「えっと……ロウソクをここに立てて……、マッチはここに……」

 箱の側面にシュッとマッチを擦って火を点ける。それをロウソクの芯に近づけると、ゆらゆらと風にゆれる小さな明りが、ロウソクを囲むようにしゃがんだオレと先輩の顔を照らした。

「はい、センパイの線香花火。火を点ける向き間違えちゃダメっスよ?」
「ふふ、大丈夫。間違えないもん」

 くすくすと笑った先輩が線香花火の先をロウソクに近づける。細長い火薬部分が丸まって光の玉ができると、パチパチと音を立てて火花が散った。
 線香花火を長く保たせようとするせいで、オレも先輩も自然と口数が減っていく。オレは花火の音に耳を澄ませながら、ちらりと先輩を盗み見た。
 俯くからと髪の毛を耳にかけているせいで、普段とは少し大人っぽいような印象。目を伏せているから、なおさらそう感じるのかも。

「黄瀬くん?」
「な、なんスか?!」
「黄瀬くんの線香花火もう終わっちゃってるよ?」
「え……? あ、ホントだ。いつの間に……」

 オレの言葉と同時に、先輩が手にしていた花火の火もポトリと地面に落ちた。
 私のも終わっちゃった、と先輩は名残惜しそうに笑う。

「なんかさ、こうやって線香花火をしてると、青春って感じがしない?」
「青春、っスか……?」
「うん、青春! 私はどこか部活に入ってるわけじゃないから、合宿なんて初めてだったの。最初はちゃんとお手伝いを頑張らなくちゃってひたすらプレッシャーを感じてたんだけど、こうやって皆と過ごしている内にもっとみんなの役に立ちたいって、まるで本当のマネージャーみたいに楽しんでる私がいたんだ」

 ぼんやりとロウソクの火を見つめながら言葉を紡いでいた先輩は、ふとオレを見ると「今日は倒れて迷惑かけちゃったけど」と肩をすくめた。

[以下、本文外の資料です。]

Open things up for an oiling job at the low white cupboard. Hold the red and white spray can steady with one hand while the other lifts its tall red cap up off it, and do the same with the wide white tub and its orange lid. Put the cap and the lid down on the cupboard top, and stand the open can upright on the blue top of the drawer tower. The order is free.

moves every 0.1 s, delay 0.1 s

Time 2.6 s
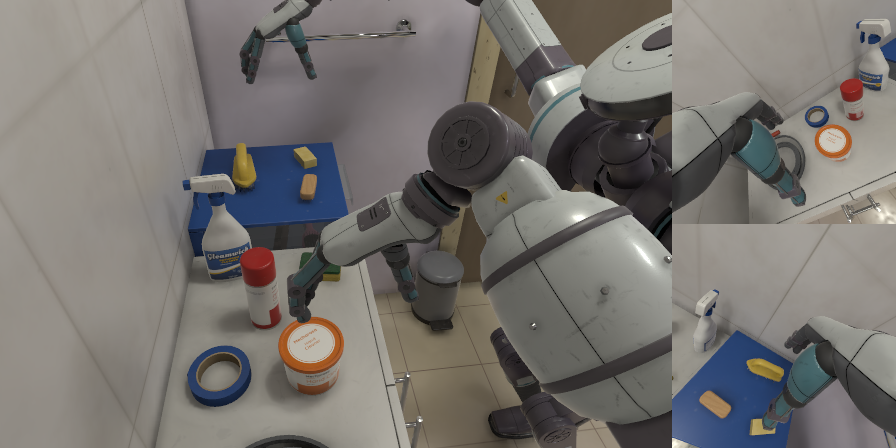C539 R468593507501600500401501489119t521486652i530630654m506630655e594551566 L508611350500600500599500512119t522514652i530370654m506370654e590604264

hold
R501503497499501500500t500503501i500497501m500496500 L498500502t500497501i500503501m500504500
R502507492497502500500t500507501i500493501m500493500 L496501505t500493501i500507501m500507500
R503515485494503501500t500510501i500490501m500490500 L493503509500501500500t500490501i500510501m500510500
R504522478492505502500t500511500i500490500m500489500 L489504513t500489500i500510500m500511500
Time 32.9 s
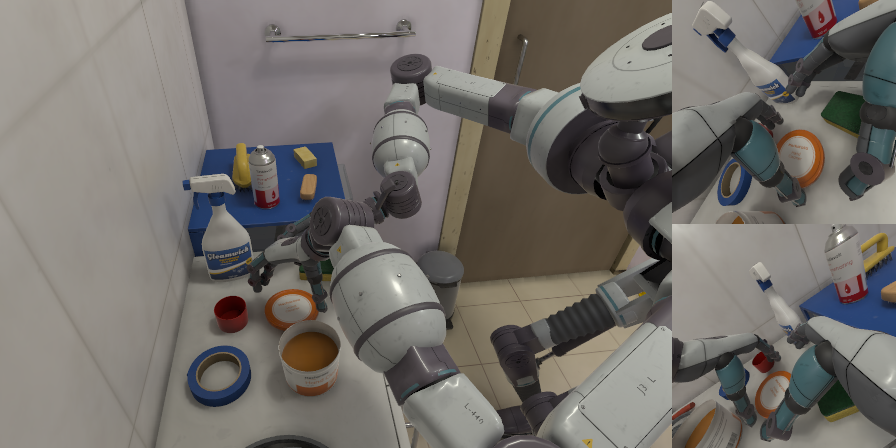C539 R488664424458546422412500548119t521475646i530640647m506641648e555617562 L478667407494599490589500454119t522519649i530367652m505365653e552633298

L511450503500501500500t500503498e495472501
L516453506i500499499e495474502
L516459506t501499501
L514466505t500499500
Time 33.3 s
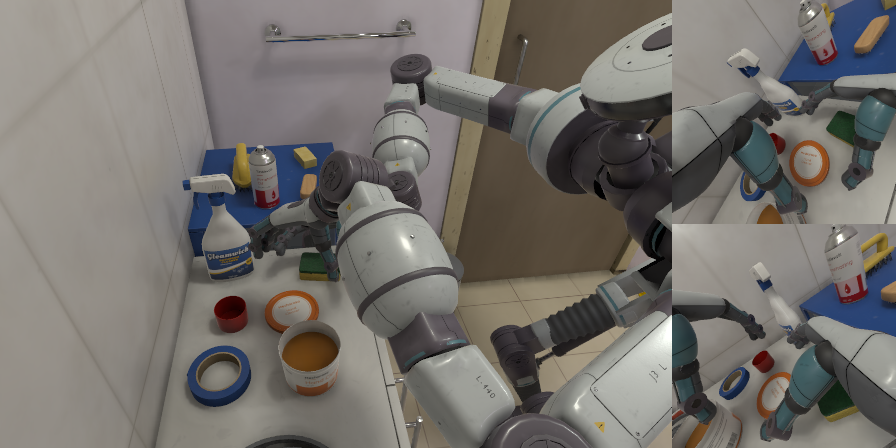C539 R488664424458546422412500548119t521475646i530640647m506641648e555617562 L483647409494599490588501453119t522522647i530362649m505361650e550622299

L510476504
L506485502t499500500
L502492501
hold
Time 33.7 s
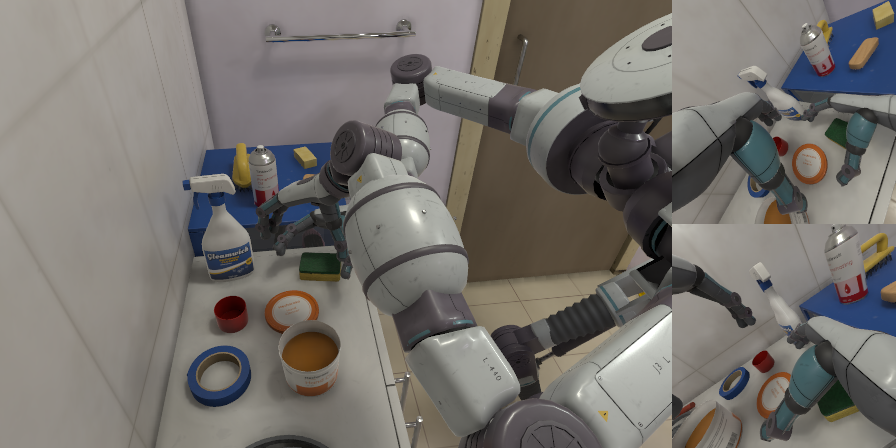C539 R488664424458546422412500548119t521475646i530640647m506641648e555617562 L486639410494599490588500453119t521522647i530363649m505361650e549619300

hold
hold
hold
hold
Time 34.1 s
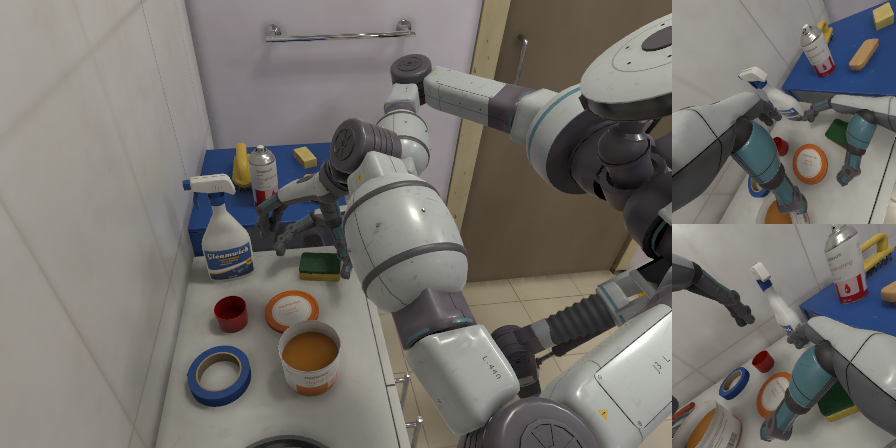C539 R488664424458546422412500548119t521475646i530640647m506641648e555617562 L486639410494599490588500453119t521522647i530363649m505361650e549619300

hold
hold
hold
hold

「だからね、明日で終わりなんだって思うとすごく寂しい、かも……」
「センパイ……」
「ごめんね。なんだかしんみりさせちゃった。線香花火のせいかな?」

 もう火のついていない線香花火をバケツに投げ入れて、先輩は新しい線香花火を手に取ろうとする。オレはそれを阻止するように先輩の手を掴むと、自分と一緒に先輩を立ち上がらせた。
 目を真ん丸にして驚く先輩が、どうしてと尋ねるようにオレを見上げている。

「センパイ、しんみりするのはまだ早いっスよ?」
「え……」
「合宿はまだ終わってないんス。だから、今からバスケ部の皆と、もっと、もーっと楽しい思い出いっぱい作ろ?」
「う、うん……?」
「つーことで! 向こうの森山先輩たちと合流っスよ!」

 キョトンと首を傾げる先輩の手を握ったまま、少し離れた場所で輝く手持ち花火の鮮やかな光を目指して走り出す。
 今はきっと、先輩を独り占めしていい時じゃない。
 皆でバカみたいに騒いでたくさん笑って。その思い出がこれから受験勉強に励む先輩の力になれたらいいなって、そう思う。

「黄瀬くん、ありがと……!」
「へへ、どーいたしまして!」

 オレの後を走る名前先輩の笑顔がくすぐったい。その笑顔のおかげで、こうして良かったんだって心の底から思えた。